A well-organized directory structure improves code maintainability and readability.


project_root/
├── data/
│   ├── production.db # Production database
│   ├── development.db # Development database
│   ├── test.db        # Test database
│   └── migrations/   # Directory for database schema migrations
│       ├── 001_initial_schema.sql
│       └── 002_add_indexes.sql
├── src/
│   ├── database.py    # Database connection and helper functions
│   ├── models.py        # Data models (if using an ORM)
│   ├── queries.py       # Reusable SQL queries
│   └── utils.py         # Utility functions
├── tests/
│   ├── conftest.py    # pytest configuration
│   ├── test_database.py # Tests for database operations
│   └── test_models.py   # Tests for data models
├── .env               # Environment variables
├── README.md          # Project documentation
└── requirements.txt   # Python dependencies


### 1.2. File Naming Conventions

*   Database files: Use `.db`, `.sqlite`, or `.sqlite3` extensions (e.g., `mydatabase.db`).
*   SQL migration files: Prefix with a sequence number and use descriptive names (e.g., `001_create_users_table.sql`).
*   Python modules: Use lowercase with underscores (e.g., `database.py`, `models.py`).

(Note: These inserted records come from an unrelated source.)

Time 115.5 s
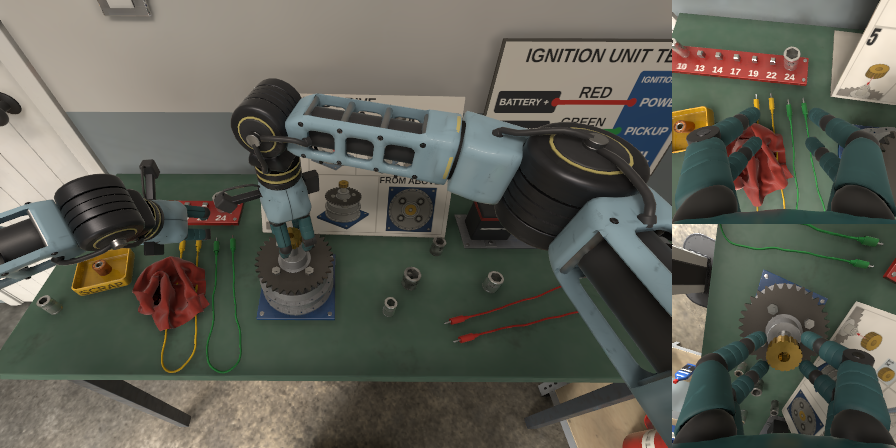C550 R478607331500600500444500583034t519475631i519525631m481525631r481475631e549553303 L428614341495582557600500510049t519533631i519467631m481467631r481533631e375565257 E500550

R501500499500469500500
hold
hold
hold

### 1.3. Module Organization

*   **Database Connection Module:**  Encapsulate database connection logic within a dedicated module. This promotes reusability and simplifies connection management. The module should handle connection establishment, cursor creation, and resource cleanup.

    python
    # database.py
    import sqlite3

    DATABASE_PATH = "./data/mydatabase.db"

    def get_db_connection():
        conn = sqlite3.connect(DATABASE_PATH)
        conn.row_factory = sqlite3.Row  # Access columns by name
        return conn

    def close_db_connection(conn):
        if conn:
            conn.close()
    

*   **Data Models Module:** Define Python classes or data structures that represent database tables. This abstraction simplifies data access and manipulation, especially when using an ORM. Data models can include validation and serialization logic.

    python
    # models.py
    class User:
        def __init__(self, id, username, email):
            self.id = id
            self.username = username
            self.email = email
    

*   **Queries Module:** Store reusable SQL queries in a separate module. This promotes code reuse, reduces redundancy, and makes it easier to maintain queries. Queries can be parameterized to prevent SQL injection vulnerabilities.

    python
    # queries.py
    CREATE_USER = """INSERT INTO users (username, email) VALUES (?, ?);"""
    GET_USER_BY_ID = """SELECT id, username, email FROM users WHERE id = ?;"""
    

### 1.4. Component Architecture

A layered architecture helps separate concerns and improve testability.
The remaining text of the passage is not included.